How to work with PKCS#11 module

Using GUI

To switch encryption to PKCS#11 module before database encryption, click "Options" and navigate to "Modules" tab.

Select module from drop-down list of modules. After module selection, it scans for attached tokens and adds its labels to token drop-down list. Login to the token if required to select the key. DbDefence lists only AES keys. Other types are not supported. Select required key from key drop-down list.

There are several restrictions on the modules.
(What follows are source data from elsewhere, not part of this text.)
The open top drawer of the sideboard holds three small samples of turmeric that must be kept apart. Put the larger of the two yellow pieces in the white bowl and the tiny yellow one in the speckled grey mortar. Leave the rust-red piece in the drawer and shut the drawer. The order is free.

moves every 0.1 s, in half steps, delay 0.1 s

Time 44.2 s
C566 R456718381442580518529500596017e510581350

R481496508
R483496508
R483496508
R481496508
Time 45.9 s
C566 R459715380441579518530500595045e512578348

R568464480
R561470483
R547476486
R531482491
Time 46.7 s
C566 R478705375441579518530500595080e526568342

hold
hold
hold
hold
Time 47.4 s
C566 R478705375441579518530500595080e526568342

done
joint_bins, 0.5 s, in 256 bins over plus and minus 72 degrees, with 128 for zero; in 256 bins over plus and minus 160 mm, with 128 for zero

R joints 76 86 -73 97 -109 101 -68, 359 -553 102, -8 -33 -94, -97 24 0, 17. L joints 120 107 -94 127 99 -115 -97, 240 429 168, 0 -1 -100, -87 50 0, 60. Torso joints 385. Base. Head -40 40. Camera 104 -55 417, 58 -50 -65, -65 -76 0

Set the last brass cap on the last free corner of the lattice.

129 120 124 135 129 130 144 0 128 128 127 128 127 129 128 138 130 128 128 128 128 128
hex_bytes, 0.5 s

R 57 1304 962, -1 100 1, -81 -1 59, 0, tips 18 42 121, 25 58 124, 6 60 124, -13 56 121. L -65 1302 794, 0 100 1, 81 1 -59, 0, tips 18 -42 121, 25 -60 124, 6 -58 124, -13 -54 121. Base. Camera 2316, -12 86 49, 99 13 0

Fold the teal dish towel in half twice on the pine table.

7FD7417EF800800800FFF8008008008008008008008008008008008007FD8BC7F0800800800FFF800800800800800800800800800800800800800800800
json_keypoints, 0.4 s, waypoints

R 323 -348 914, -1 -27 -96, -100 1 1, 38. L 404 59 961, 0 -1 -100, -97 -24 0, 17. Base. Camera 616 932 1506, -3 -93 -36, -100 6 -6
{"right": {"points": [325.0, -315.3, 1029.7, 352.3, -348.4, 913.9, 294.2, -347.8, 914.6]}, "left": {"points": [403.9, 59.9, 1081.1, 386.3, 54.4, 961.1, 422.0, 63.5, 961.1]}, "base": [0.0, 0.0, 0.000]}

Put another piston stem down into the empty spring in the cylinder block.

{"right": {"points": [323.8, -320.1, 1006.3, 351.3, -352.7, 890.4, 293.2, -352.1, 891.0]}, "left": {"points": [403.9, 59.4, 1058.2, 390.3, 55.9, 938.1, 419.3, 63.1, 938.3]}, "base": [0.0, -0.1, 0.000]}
Before adding the module please read dbd_add_module

When you switch to PKCS#11 module encryption, AES-128 and AES-256 settings from "Encryption" and "Binding" does not affect encryption anymore.

PIN for Activecrypt Demo PKCS#11: 0000.

We recommend to press "Test" to check module operations on both client and server sides. It also estimates speed of encryption for a single thread. The actual speed of database encryption will be faster because SQL Server runs in multi-threaded environment.

You may generate the source code of the tool to decrypt/encrypt database. Click here to find more.

If test succeed you may continue with another settings or click "Ok" to confirm settings.

Enter encryption password as it would be done without a module. With PKCS#11 encryption the password is still used, however it does not participate in encryption directly. It is used only to check access and to initiate database decryption. Encryption is entirely performed by the module.

Click "Encrypt" to start Encryption

Using command line

There are 4 additional parameters to encrypt the database using PKCS module from command line:

-m module name

-O slot number

-i token pin

-l key label


dbencrypt.exe -S .\myserver -d testdb -p SrongPass -m etoken -O 1 -i 1111 -l keylabel

Demo PKCS#11 Module

Activecrypt Software provides very basic PKCS#11 module. It contains only one token and only one AES key. Token password '0000'.

Token implements basic encryption with random access cipher. Activecrypt customers may get the source code.